2. A sostegno dell'impugnazione il Procuratore generale ricorrente denuncia, con un unico motivo di ricorso, la violazione di cui all'art. 606 comma 1 lett. b) cod.proc.pen. in relazione all'art. 2, comma 1-bis, d.l. 12 settembre 1983, n. 463, convertito, con modificazioni, dalla legge 11 novembre 1983, n. 638.

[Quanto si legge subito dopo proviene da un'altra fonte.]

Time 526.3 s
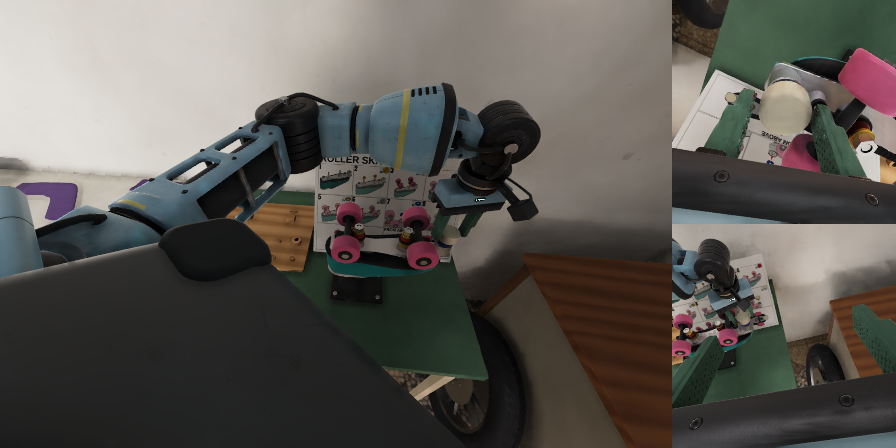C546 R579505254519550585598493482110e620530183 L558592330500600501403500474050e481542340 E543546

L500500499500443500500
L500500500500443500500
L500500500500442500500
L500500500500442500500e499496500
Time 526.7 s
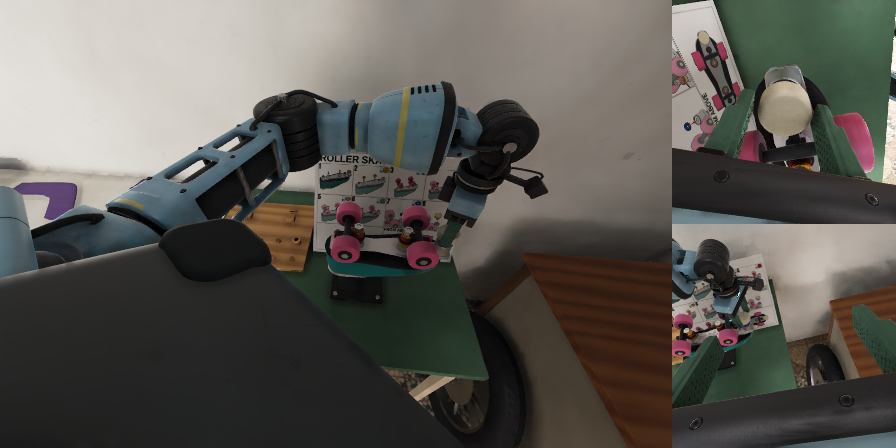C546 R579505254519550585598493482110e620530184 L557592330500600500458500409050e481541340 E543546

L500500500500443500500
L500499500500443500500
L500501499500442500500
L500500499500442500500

Il Giudice avrebbe erroneamente ritenuto che il fatto contestato rientrasse nella previsione dell'art. 1 del d.lgs n. 8 del 2016, che ha depenalizzato i soli reati puniti con pena pecuniaria; al contrario il reato in oggetto è punito dalla pena detentiva e pecuniaria, e, comunque, non avrebbe considerato che la depenalizzazione opera, con riguardo al reato in oggetto, solo nei casi in cui l'importo omesso non sia superiore a euro 10.000 annui, applicandosi, in tal caso, la sanzione amministrativa pecuniaria da euro 10.000 a euro 50.000 (art. 3, comma 6). Nel caso in esame, dal prospetto INPS, risulterebbe il superamento della soglia con riguardo all'annualità in oggetto.

Secondo il PG ricorrente, dunque, di fronte a contestazioni relative a periodi inferiori all'anno, il Gip avrebbe dovuto provvedere, ai sensi dell'art. 421 - bis cod. proc. pen., per accertare con apposita integrazione probatoria l'ammontare complessivo degli omessi versamenti con riferimento all'intero anno solare, e il superamento o meno della nuova soglia di punibilità.

3. In data 29/09/2016 il Procuratore generale ha depositato motivi aggiunti con i quali ha censurato l'ordinanza di correzione di errore materiale in quanto abnorme e comunque illegittima in quanto avrebbe corretto un errore di giudizio (e non dunque di un errore materiale) emendabile solo con l'impugnazione della sentenza.

 

Considerato in diritto

 

4. Il ricorso del Procuratore generale è pienamente fondato.

Ed invero, quanto al primo profilo di censura, è di palmare evidenza il vizio di violazione di legge della sentenza, in cui il proscioglimento dell'imputato per il reato di omesso versamento è stato disposto facendo richiamo all'art. 1, comma 1, del Decreto Legislativo 8/2016 che ha stabilito che <<non costituisce reato e sono soggette alla sanzione amministrativa del pagamento di una somma di denaro tutte le violazioni per le quali è prevista la sola pena della multa o dell'ammenda>>, laddove invece il reato contestato all'imputato è punito con pena alternativa e dunque non rientra in tale specifica previsione di depenalizzazione.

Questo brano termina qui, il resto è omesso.